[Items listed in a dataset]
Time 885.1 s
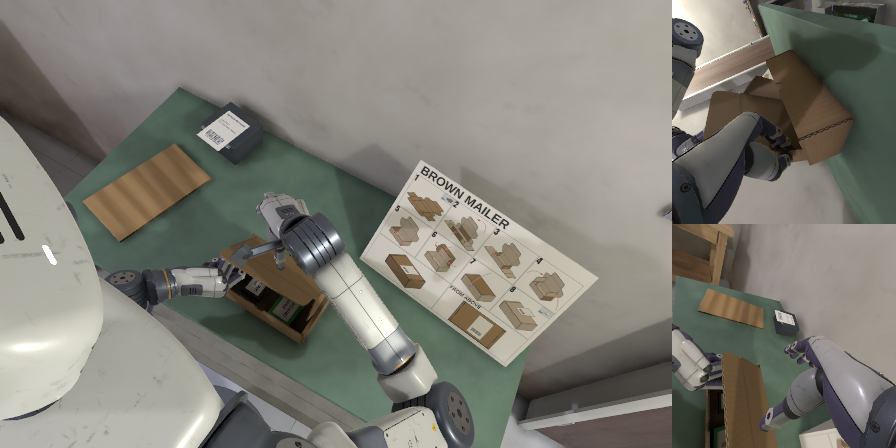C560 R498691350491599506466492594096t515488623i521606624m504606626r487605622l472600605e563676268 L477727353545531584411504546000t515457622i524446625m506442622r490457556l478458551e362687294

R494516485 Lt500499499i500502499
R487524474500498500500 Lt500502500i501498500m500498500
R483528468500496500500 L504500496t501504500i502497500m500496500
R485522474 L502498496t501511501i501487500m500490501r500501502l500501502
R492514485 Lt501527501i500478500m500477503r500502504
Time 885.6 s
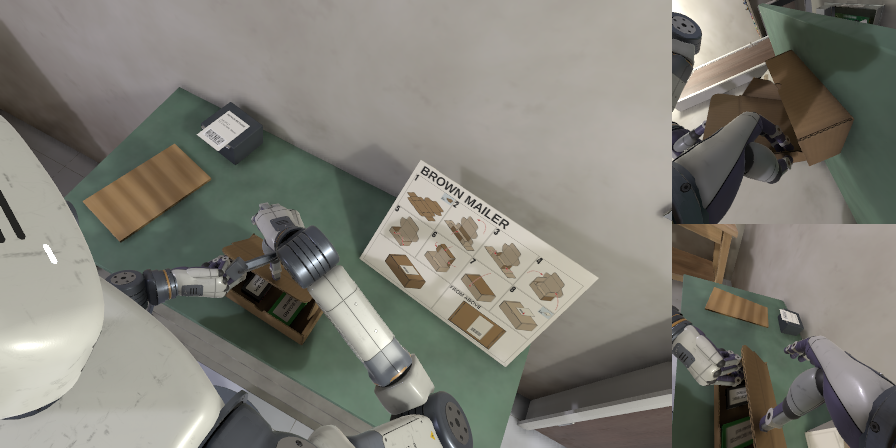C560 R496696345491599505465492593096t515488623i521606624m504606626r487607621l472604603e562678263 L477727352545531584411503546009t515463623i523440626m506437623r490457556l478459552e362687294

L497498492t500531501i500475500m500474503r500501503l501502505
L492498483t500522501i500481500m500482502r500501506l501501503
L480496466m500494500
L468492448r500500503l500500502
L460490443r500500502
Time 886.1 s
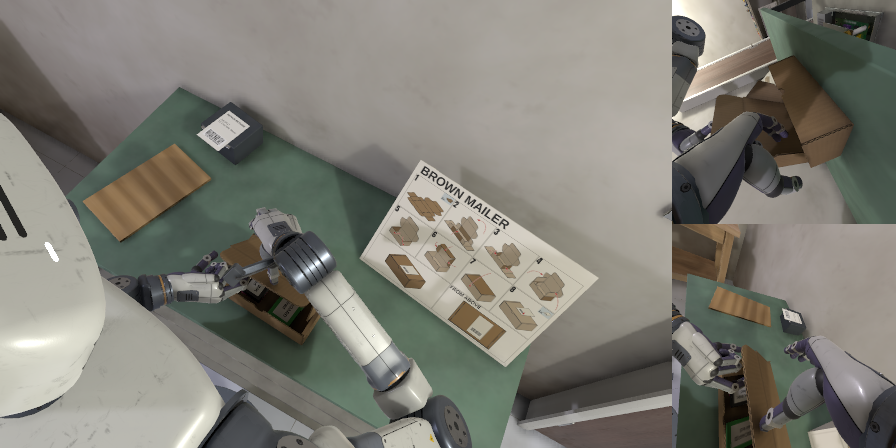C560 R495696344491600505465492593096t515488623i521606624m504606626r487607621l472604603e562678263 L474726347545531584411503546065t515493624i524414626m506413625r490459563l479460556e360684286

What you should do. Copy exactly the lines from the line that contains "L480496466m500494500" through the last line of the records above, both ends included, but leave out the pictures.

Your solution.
L480496466m500494500
L468492448r500500503l500500502
L460490443r500500502
Time 886.1 s
C560 R495696344491600505465492593096t515488623i521606624m504606626r487607621l472604603e562678263 L474726347545531584411503546065t515493624i524414626m506413625r490459563l479460556e360684286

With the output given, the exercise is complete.